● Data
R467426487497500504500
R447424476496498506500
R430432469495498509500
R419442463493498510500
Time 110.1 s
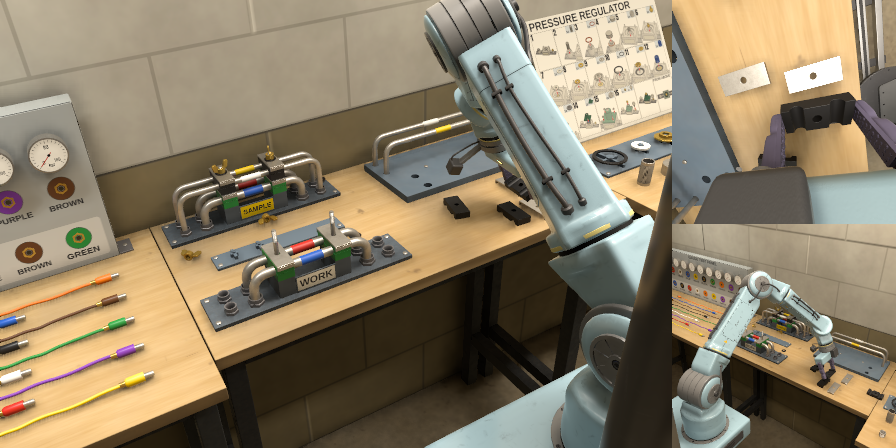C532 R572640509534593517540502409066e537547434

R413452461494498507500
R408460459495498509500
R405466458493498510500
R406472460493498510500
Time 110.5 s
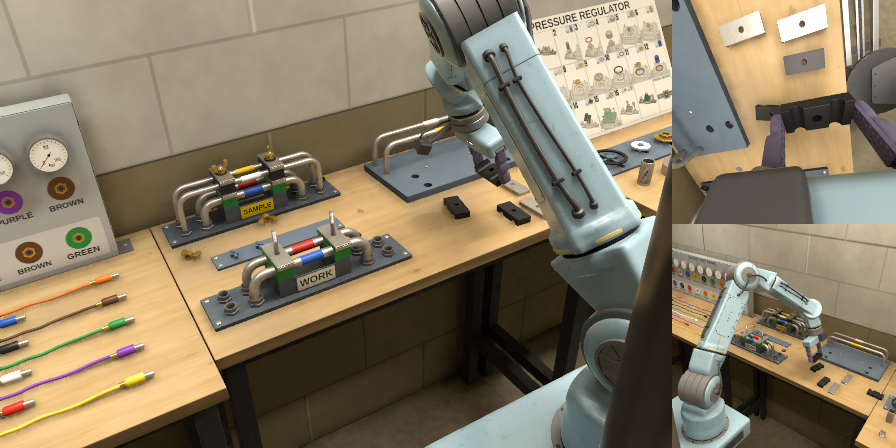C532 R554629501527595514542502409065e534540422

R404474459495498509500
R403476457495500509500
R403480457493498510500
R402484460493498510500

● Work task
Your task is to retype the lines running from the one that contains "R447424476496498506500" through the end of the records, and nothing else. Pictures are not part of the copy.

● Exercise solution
R447424476496498506500
R430432469495498509500
R419442463493498510500
Time 110.1 s
C532 R572640509534593517540502409066e537547434

R413452461494498507500
R408460459495498509500
R405466458493498510500
R406472460493498510500
Time 110.5 s
C532 R554629501527595514542502409065e534540422

R404474459495498509500
R403476457495500509500
R403480457493498510500
R402484460493498510500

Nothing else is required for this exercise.